Somebody, the police or maybe Civil Defense, had organized the little open-air buses and their drivers, pressing them into service as ambulances and hearses. The buses were called sampans and even then I caught the irony. Sampan was the name for fishing boats that left the Wailoa River every night, motored past the end of the breakwater, where the tiger sharks were, and on to open sea. Sampans stayed out all night, returning at dawn with their catch.

We lifted Mrs. Nakamoto’s body into a sampan. We laid her out on the floor on her back, because it seemed wrong to put her in face-down. But that meant we had to look at her. The driver, an old Filipino man, headed for the morgue at the hospital. All of us had been born at that hospital, which was a couple of miles out of town. I can’t remember who started it, but suddenly we were making fun of the driver, who was shaking with fear of Mrs. Nakamoto’s dead body. He didn’t deserve this from us, but we didn’t deserve to be sitting on leatherette bus seats around the body of our friend’s mother in her nightgown. We were in an open bus before dawn with a dead body we’d found, and we didn’t know how to behave.

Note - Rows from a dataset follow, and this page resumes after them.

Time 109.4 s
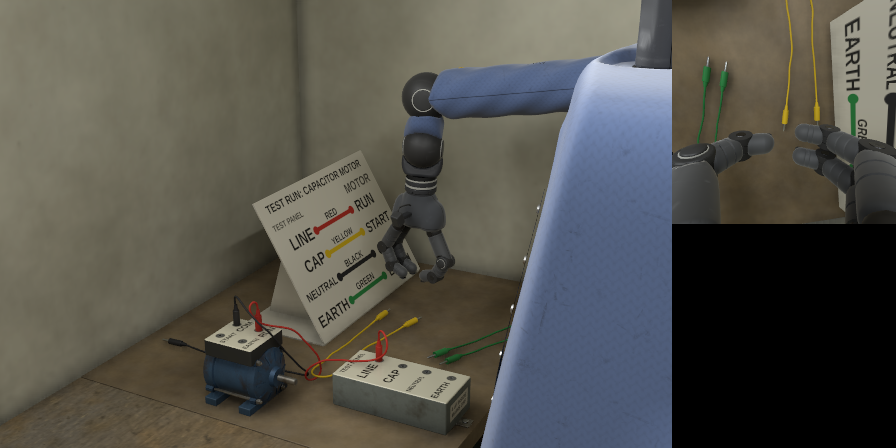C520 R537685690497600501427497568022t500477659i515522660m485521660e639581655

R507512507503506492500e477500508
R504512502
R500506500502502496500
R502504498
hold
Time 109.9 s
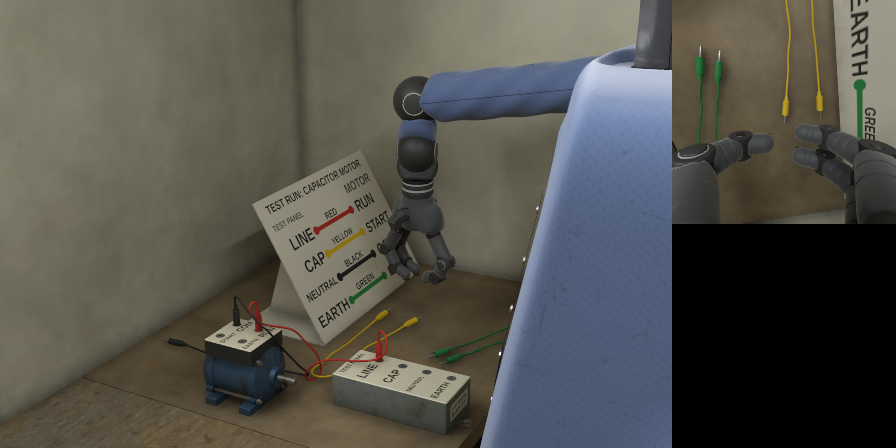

We looked at each other, grinned, and teased him. “Shake-shake,” we called to him, “Hey, Shake-shake, baim’bai we go back downtown for get moah dead folks.” He laughed a high-pitched old man Filipino laugh, and kept on driving, shaking. I was trembling myself; we all were. We agreed it was from the cold.

When we were about halfway to the hospital, we fell silent. I felt around under the seat and found a rolled-up mat, and tried to cover Mrs. Nakamoto with it. Opened the long way it wouldn’t sit properly on her, so I turned it and covered her chest and face with it. I think we all felt better after that.

At the morgue one of the orderlies looked at us, shook his head, and said, “You folks only kids. No good you do dis.” That gave us some strength, and with it pride, which is probably what he meant it to do. We were a Rescue Squad, and had to get back to it. We’d taken our catch up the hill, and unloaded it. Experienced, blooded, we got in Shake-Shake’s sampan and went out for more.

Our high school graduation had to be postponed because there were students who were dead, there were students whose parents were dead, and the Hilo Civic Auditorium where the graduation was to be had been seriously damaged, though not destroyed. We had our graduation two weeks late in the high school gym. I sat on the gym floor in my crepe gown and tasseled hat and my fragrant maile lei. Some of the other Rescue Squad kids were there, and Kenzo was too. We avoided him when school resumed, and he avoided us too. We understood that this was the best thing.

The Guidance Counselor wrote a letter to the paper praising us, and criticizing Civil Defense for having made boys do the work of men. But we had no complaint. We wanted to sit together at graduation, but it had to be alphabetic. I felt a sense of completion afterwards, a feeling that today I’d call closure, but I didn’t know the word then. It was important to have that graduation. I think the town saw it as a sign of recovery, of hope, maybe even an affirmation: our seniors graduate no matter what.

In Hilo there’s an official tsunami memorial, but the unofficial one means more to me. It’s the town’s pedestal clock, green metal pillar and a big white face, which was ripped from its base and washed half a mile up the Wailoa River. It stopped at 1:03, hands almost together, and it’s been left that way, cracked glass and all. They put it back on its stand, near the sampan landing, about half a mile from where we found Mrs. Nakamoto.

Every time I go home I drive down to that clock, and I stay with it for a few minutes. I know the passers-by think I’m just another Mainland tourist, because that’s what I look like now. They see a middle aged bald white guy looking at their clock – just standing, looking, not saying anything, not even taking a picture. It doesn’t bother me that they can’t know what I’m thinking about, that they can’t know what I’m remembering.

I never walk out on the bridge where I screamed and was nearly swept away.